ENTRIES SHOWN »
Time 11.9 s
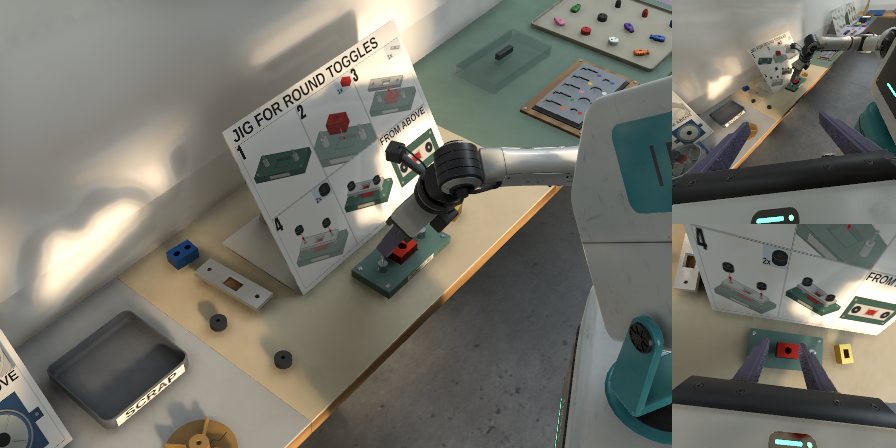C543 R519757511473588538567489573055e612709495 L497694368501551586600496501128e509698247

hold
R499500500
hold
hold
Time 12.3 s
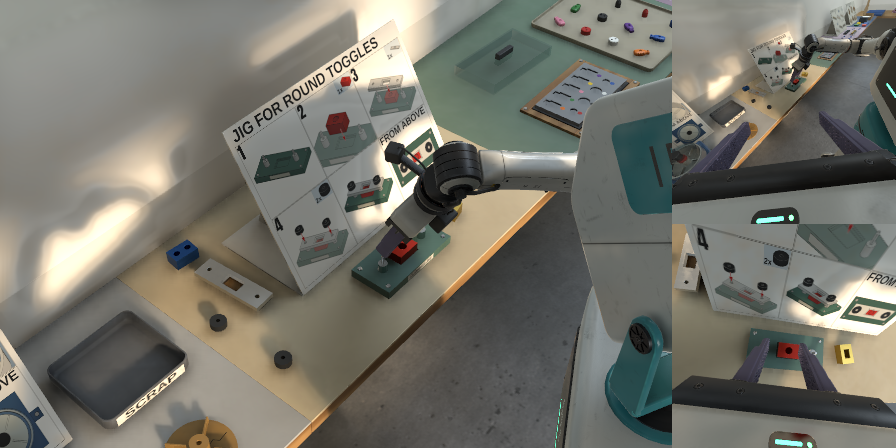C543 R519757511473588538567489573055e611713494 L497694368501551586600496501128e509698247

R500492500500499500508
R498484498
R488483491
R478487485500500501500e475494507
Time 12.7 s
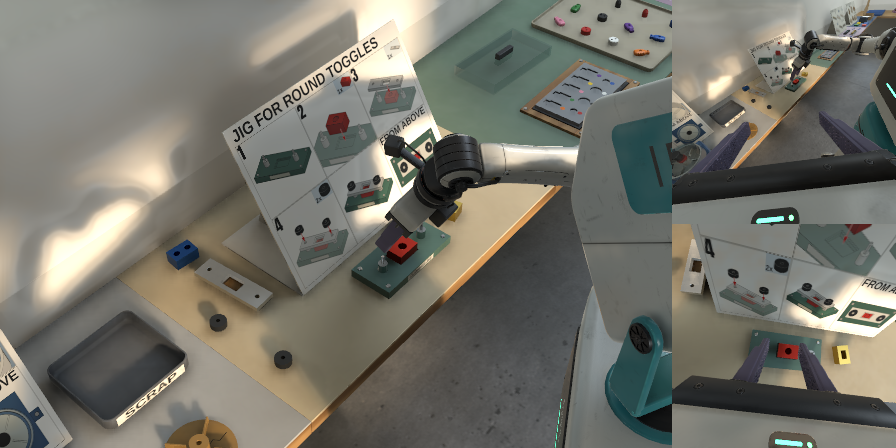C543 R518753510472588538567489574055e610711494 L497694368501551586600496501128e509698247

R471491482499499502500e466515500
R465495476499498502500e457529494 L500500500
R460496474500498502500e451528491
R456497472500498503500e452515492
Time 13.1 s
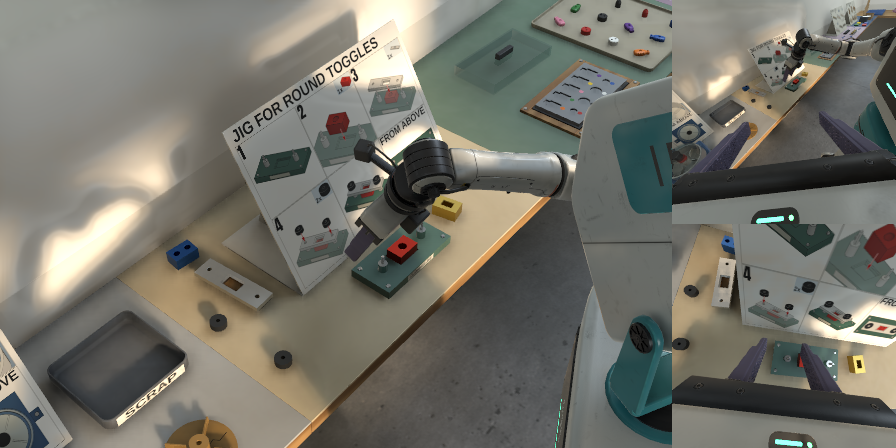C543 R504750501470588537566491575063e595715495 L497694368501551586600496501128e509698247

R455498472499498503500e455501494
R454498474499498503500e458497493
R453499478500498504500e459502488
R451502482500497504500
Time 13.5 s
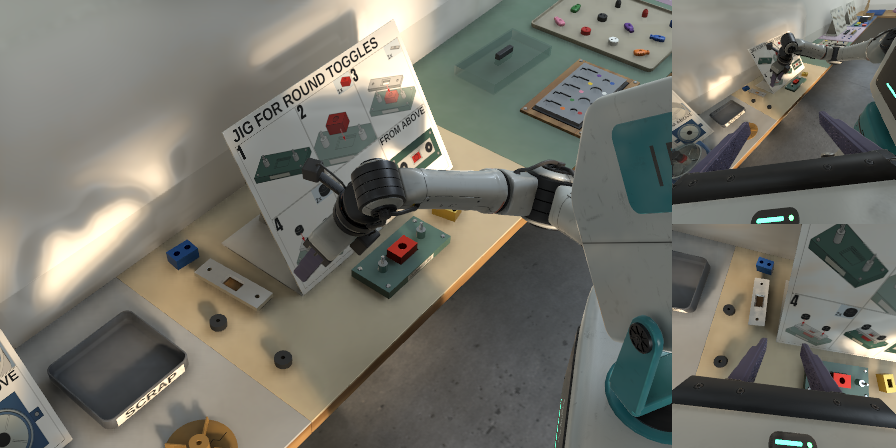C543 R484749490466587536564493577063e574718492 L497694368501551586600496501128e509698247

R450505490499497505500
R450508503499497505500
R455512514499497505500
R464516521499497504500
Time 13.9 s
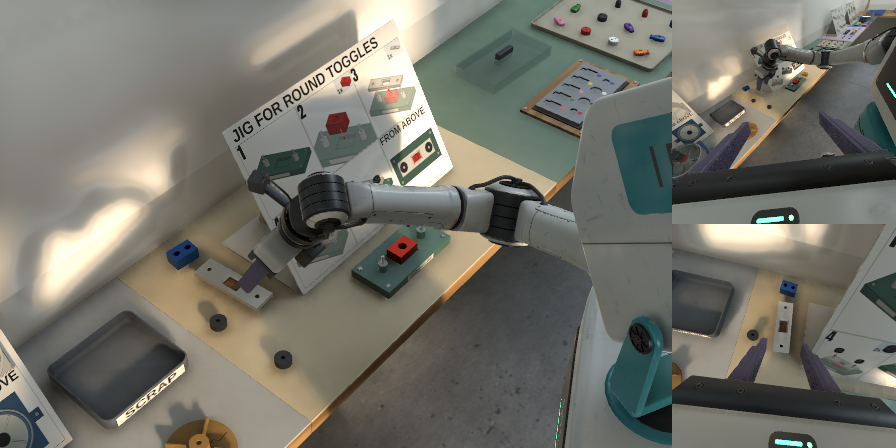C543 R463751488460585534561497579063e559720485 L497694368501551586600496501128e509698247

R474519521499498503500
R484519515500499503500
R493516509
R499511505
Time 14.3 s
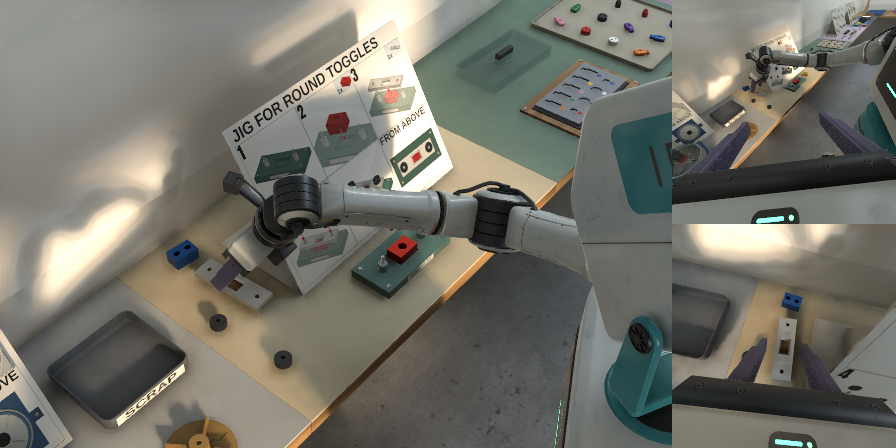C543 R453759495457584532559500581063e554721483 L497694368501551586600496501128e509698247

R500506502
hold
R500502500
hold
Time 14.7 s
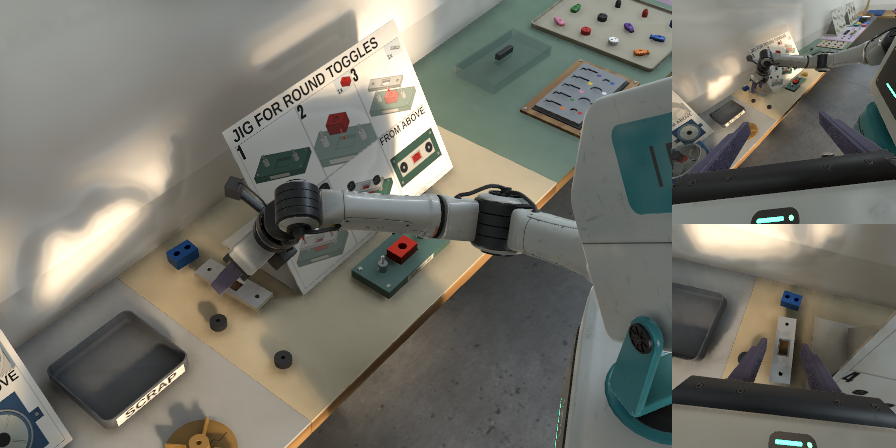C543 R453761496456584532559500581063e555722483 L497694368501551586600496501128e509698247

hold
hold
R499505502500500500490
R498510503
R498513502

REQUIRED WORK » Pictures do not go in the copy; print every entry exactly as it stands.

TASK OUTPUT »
Time 11.9 s
C543 R519757511473588538567489573055e612709495 L497694368501551586600496501128e509698247

hold
R499500500
hold
hold
Time 12.3 s
C543 R519757511473588538567489573055e611713494 L497694368501551586600496501128e509698247

R500492500500499500508
R498484498
R488483491
R478487485500500501500e475494507
Time 12.7 s
C543 R518753510472588538567489574055e610711494 L497694368501551586600496501128e509698247

R471491482499499502500e466515500
R465495476499498502500e457529494 L500500500
R460496474500498502500e451528491
R456497472500498503500e452515492
Time 13.1 s
C543 R504750501470588537566491575063e595715495 L497694368501551586600496501128e509698247

R455498472499498503500e455501494
R454498474499498503500e458497493
R453499478500498504500e459502488
R451502482500497504500
Time 13.5 s
C543 R484749490466587536564493577063e574718492 L497694368501551586600496501128e509698247

R450505490499497505500
R450508503499497505500
R455512514499497505500
R464516521499497504500
Time 13.9 s
C543 R463751488460585534561497579063e559720485 L497694368501551586600496501128e509698247

R474519521499498503500
R484519515500499503500
R493516509
R499511505
Time 14.3 s
C543 R453759495457584532559500581063e554721483 L497694368501551586600496501128e509698247

R500506502
hold
R500502500
hold
Time 14.7 s
C543 R453761496456584532559500581063e555722483 L497694368501551586600496501128e509698247

hold
hold
R499505502500500500490
R498510503
R498513502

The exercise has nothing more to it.